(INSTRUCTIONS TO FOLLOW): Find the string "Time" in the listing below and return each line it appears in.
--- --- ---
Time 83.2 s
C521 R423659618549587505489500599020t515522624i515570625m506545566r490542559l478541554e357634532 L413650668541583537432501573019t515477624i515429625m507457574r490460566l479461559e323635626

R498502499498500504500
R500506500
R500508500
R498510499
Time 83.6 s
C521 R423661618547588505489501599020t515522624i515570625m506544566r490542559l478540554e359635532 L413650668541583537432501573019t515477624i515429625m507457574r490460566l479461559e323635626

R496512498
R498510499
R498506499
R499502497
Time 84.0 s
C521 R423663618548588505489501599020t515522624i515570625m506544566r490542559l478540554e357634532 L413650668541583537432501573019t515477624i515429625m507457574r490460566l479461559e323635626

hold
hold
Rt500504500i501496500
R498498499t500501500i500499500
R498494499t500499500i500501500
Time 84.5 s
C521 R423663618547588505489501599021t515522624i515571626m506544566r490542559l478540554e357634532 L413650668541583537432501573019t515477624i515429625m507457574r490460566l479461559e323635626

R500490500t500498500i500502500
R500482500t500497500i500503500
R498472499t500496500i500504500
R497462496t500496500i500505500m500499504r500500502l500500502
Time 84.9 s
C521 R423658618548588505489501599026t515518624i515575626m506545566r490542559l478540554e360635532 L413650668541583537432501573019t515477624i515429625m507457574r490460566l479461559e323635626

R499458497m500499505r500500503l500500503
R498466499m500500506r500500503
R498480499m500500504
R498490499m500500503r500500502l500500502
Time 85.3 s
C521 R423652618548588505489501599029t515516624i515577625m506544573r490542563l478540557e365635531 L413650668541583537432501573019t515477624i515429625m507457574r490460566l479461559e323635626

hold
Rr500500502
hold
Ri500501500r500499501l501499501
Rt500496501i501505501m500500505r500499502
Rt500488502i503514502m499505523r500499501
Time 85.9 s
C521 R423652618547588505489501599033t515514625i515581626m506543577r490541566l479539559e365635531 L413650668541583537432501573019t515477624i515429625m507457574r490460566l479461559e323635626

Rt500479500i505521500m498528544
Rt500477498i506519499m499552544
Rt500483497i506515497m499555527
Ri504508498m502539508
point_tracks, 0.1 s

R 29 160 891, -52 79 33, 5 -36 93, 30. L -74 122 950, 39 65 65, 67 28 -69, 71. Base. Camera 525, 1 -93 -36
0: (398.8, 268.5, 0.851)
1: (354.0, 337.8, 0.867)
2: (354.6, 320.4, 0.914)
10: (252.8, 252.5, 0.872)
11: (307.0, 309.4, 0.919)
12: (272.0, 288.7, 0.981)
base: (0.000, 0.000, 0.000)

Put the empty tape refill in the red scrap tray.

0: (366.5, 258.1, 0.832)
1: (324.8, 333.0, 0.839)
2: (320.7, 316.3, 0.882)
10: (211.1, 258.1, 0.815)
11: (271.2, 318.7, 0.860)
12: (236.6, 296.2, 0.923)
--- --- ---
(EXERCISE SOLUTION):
Time 83.2 s
Time 83.6 s
Time 84.0 s
Time 84.5 s
Time 84.9 s
Time 85.3 s
Time 85.9 s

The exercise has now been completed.